Carbohydrate, protein, fat, vitamins and minerals work together to help our skin protect our internal organs from environmental toxins such as air pollution and ultraviolet rays from the sun as well as internal toxins including cigarette smoke and alcohol.

60% of our body is made of water, and the water content of our skin plays a crucial role in healthy, vibrant skin. A 2015 study showed that women who drank a little more than 1 gallon of water per day had improved skin hydration, which means less dry, flaky skin.

Vitamin C helps stabilize collagen, enhance selenium absorption, and decrease the amount of skin damage caused by free radicals, unstable molecules formed by poor diet, stress, smoking, alcohol, exercise, inflammation, drugs or exposure to sunlight and air pollutants.

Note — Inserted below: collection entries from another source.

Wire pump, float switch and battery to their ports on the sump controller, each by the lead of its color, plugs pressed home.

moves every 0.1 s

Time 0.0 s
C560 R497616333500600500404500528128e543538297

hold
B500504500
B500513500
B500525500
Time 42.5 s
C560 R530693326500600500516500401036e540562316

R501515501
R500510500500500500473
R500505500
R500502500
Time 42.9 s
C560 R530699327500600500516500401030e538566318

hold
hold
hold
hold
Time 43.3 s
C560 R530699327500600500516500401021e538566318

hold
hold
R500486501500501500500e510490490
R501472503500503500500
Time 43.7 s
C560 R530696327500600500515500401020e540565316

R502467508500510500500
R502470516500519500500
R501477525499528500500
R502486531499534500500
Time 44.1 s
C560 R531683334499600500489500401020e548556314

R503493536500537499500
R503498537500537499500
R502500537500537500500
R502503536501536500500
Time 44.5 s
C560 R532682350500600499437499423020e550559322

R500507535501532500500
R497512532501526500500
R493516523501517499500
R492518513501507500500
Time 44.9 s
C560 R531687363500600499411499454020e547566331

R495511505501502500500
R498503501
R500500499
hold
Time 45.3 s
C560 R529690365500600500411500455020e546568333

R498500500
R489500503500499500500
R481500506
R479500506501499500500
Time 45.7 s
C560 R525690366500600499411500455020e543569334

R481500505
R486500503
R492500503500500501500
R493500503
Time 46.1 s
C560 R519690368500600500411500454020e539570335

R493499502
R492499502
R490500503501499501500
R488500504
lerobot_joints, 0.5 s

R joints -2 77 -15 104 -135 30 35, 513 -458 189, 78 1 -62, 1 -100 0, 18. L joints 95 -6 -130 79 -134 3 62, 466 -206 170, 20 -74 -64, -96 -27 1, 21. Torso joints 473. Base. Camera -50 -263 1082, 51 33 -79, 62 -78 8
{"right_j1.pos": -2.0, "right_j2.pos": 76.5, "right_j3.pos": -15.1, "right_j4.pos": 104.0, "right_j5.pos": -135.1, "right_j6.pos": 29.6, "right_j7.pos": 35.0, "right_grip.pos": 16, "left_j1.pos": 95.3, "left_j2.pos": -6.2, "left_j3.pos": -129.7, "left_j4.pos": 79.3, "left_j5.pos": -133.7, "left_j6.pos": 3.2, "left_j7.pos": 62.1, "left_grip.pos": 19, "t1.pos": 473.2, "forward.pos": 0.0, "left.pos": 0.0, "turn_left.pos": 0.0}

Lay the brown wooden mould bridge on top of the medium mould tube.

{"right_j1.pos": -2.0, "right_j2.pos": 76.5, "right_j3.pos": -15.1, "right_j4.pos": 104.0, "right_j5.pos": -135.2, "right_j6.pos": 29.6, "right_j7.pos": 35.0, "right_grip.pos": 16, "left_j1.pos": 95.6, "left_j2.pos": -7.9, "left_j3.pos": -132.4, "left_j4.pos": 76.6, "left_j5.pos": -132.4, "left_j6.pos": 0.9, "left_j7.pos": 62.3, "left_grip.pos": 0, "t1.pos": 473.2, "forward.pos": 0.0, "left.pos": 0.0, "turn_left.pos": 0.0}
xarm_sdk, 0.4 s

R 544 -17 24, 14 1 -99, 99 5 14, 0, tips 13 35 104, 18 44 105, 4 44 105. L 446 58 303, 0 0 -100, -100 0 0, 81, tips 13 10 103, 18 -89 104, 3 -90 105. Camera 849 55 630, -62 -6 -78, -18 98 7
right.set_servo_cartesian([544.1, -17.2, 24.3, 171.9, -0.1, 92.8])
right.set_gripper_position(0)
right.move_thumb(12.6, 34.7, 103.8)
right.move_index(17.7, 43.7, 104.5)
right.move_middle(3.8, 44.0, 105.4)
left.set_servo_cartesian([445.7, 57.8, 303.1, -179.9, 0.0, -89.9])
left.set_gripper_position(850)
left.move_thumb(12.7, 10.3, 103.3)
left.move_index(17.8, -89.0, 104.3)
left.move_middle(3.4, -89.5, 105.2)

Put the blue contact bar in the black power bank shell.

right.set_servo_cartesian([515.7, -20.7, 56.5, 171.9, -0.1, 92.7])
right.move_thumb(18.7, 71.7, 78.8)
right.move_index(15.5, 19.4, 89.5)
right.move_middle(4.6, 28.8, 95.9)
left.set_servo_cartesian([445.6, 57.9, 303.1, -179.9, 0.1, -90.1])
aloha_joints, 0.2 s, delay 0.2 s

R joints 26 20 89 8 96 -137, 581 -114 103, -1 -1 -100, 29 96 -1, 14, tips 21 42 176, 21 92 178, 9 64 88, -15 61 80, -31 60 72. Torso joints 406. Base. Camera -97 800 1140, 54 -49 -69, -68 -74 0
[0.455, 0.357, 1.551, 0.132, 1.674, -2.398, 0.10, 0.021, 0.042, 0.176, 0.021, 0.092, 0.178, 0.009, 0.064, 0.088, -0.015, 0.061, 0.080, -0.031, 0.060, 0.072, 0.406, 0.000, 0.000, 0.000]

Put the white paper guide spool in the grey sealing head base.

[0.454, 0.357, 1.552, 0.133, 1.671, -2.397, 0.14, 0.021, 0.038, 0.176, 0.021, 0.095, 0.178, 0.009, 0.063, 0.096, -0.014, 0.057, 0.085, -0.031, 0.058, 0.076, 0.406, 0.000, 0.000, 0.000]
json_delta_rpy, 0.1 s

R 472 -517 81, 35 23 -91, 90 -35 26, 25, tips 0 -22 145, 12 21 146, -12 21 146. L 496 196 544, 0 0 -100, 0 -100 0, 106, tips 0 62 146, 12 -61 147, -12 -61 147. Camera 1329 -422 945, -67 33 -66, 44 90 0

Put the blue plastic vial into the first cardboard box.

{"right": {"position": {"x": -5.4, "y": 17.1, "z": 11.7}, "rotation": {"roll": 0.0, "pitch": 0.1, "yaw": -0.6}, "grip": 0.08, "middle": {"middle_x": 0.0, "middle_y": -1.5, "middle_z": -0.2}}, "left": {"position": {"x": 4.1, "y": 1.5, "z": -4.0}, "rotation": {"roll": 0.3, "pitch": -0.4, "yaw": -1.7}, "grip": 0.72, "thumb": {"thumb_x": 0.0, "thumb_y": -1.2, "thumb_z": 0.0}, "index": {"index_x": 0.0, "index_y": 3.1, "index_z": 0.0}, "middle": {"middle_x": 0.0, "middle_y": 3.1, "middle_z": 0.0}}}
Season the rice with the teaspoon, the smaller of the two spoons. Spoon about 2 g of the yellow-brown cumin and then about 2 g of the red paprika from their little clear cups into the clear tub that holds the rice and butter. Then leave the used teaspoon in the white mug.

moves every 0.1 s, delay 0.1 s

Antioxidants like vitamin C neutralize free radicals to decrease the damage they can cause both internally and to our skin. One serving of each of these foods provides 100% of the recommended daily amount of vitamin C:

½ cup red bell pepper
¾ cup orange juice
1 medium orange
¾ cup grapefruit juice
1 medium kiwi
½ cup green bell pepper

Other good sources of vitamin C include broccoli, Brussels sprouts, strawberries and grapefruit. Cooking decreases vitamin C content of foods, so eat these foods raw whenever possible.

Vitamin E is the name of a group of fat-soluble vitamins that are powerful antioxidants and work together with Vitamin C to repair skin damage caused by ultraviolet light and protect the skin’s collagen layer. Nuts, seeds, safflower oil, sunflower oil, and peanut butter are good sources of vitamin E.

Selenium is a mineral that is another important antioxidant that can help protect our skin. 1 ounce of Brazil nuts contains over 700% of the recommended daily amount of selenium. The primary food sources of selenium are whole grains, seafood, poultry and eggs. Selenium is lost when grains are processed, so choose 100% whole grain bread, cereals and crackers for the most benefit.